Nell’anno che le Nazioni Unite hanno dedicato al suolo, la leader di Navdanya lancia il manifesto che mostra come le emergenze e le crisi del nostro tempo siano interconnesse fra loro e non possano essere affrontate separatamente. Suolo, terra, accaparramento delle terre, agricoltura, cambiamento climatico, disoccupazione, crescita della disuguaglianza, violenza e guerre, non possono essere fenomeni a sé.

“C’è bisogno” ha continuato “di un nuovo patto che riconosca che noi siamo il suolo: veniamo dal suolo, siamo sostenuti dal suolo.  Prendersi cura della terra è il lavoro più importante che gli agricoltori possano fare. Il messaggio che lanciamo dall’importante vetrina di Expo è forte e chiaro: la nuova democrazia è la democrazia della Terra”. 

Secondo l’attivista, l’attuale modello agricolo industriale ha fallito poiché basato sempre sulla sottrazione e mai sul ritorno, su processi economici distruttivi che portano all’estinzione di specie animali e vegetali e conducono al collasso gli ecosistemi.

“Un modello realizzato per il profitto di pochi che è causa di squilibri economici, di pericolosa instabilità, di disperata povertà, di fame e disoccupazione. Per la prima volta nella storia dell’umanità, il futuro della specie umana non è più certo: le calamità climatiche, i conflitti e le guerre ci spingono  verso  il  collasso  ecologico,  economico  e sociale.  Oggi siamo arrivati all’ultima chiamata per scegliere  un’altra  strada, quella basata  sulla  cittadinanza globale  e  sulla  condivisione  delle  risorse,  che  punti  a  un’economia  circolare  fondata  sulla  rigenerazione”.

Al centro di questa nuova visione vi è l’agricoltura biologica che assicura prezzi giusti agli agricoltori sostituendo il processo lineare di sfruttamento del suolo e delle risorse con un processo circolare di  restituzione  che garantisce  la  resilienza,  la  sostenibilità,  la  giustizia  e  la  pace.

“Terra Viva” ha detto Sabina Siniscalchi, vicepresidente vicario di Fondazione Triulza “è  un  documento  di  analisi  e  di  denuncia,  ma  soprattutto  di  proposta  per guidare non solo la gestione dell’ambiente e dell’agricoltura, ma tutte le scelte economiche e sociali”.

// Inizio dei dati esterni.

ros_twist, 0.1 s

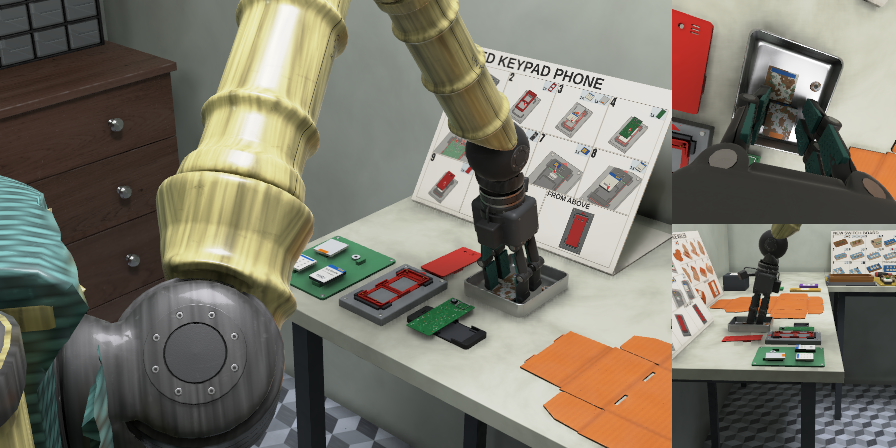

Secondo Don Luigi Ciotti, presidente di Libera: “Dobbiamo ripartire dalla cura del nostro Pianeta perché non può esistere un’etica della convivenza senza un’etica della terra. La terra non è solo generatrice è anche maestra di vita. Insegna la costanza, la profondità, la corresponsabilità e indica la via della condivisione e della giustizia sociale”.

“Negli ultimi decenni purtroppo la finanza speculativa non ha esitato a utilizzare anche beni primari come il cibo, per scommettere e aumentare i profitti di pochissimi ai danni di intere popolazioni. Noi chiediamo che le materie prime alimentari siano sottratte ai mercati speculativi, che rendono i prezzi degli alimenti volatili e spesso inaccessibili o ingiustificatamente costosi”, ha concluso Ugo Biggeri presidente di Banca Etica ed Etica Sgr (Sistemi di gestione del risparmio).